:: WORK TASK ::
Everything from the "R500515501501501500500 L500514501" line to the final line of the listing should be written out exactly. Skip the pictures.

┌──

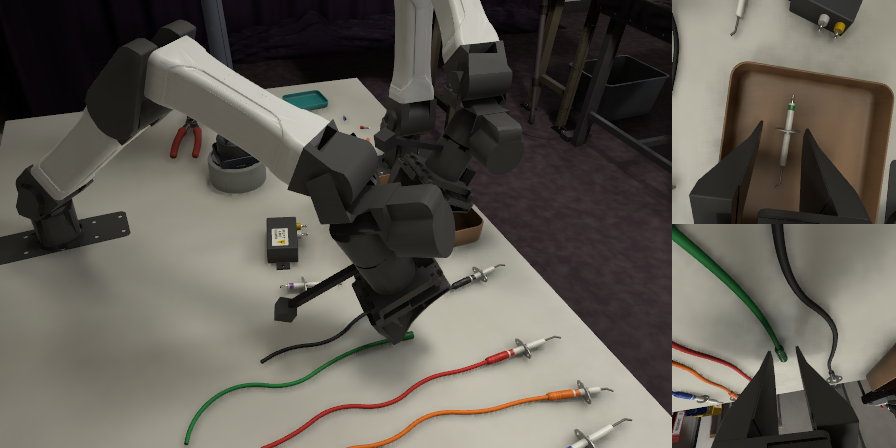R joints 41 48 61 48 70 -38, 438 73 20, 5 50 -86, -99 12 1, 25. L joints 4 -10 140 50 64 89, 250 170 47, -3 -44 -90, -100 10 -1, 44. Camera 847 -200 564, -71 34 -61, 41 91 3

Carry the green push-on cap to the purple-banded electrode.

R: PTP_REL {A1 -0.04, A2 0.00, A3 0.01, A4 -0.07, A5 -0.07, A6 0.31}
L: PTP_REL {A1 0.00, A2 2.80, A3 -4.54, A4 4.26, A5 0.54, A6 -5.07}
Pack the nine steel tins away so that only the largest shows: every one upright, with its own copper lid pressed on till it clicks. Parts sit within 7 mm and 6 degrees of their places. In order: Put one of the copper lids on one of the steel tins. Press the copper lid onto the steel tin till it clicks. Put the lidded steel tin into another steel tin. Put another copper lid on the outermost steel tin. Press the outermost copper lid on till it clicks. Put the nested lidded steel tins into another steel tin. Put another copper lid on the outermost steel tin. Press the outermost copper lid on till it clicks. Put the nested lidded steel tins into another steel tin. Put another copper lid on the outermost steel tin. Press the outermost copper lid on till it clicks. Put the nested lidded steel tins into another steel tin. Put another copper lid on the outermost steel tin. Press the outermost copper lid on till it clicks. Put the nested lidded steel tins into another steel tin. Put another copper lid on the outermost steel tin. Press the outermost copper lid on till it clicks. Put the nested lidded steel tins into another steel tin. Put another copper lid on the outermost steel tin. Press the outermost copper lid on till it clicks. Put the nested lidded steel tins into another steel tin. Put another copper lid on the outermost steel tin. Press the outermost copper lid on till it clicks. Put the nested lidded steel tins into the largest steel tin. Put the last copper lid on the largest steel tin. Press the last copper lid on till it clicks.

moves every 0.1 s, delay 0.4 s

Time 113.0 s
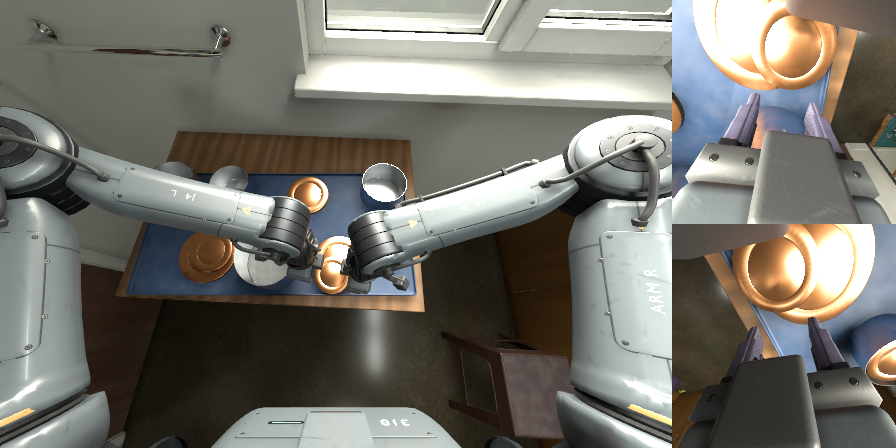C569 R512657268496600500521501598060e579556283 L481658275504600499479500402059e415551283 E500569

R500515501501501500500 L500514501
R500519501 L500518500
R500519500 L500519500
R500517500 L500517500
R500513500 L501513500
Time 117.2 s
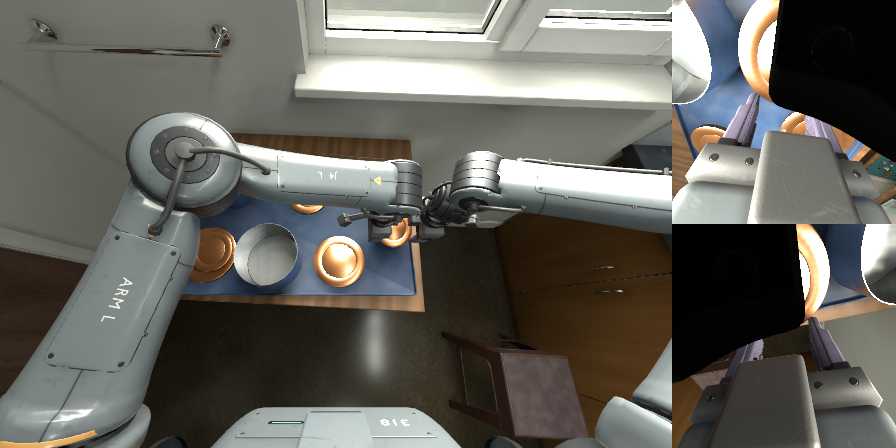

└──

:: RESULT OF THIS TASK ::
R500515501501501500500 L500514501
R500519501 L500518500
R500519500 L500519500
R500517500 L500517500
R500513500 L501513500
Time 117.2 s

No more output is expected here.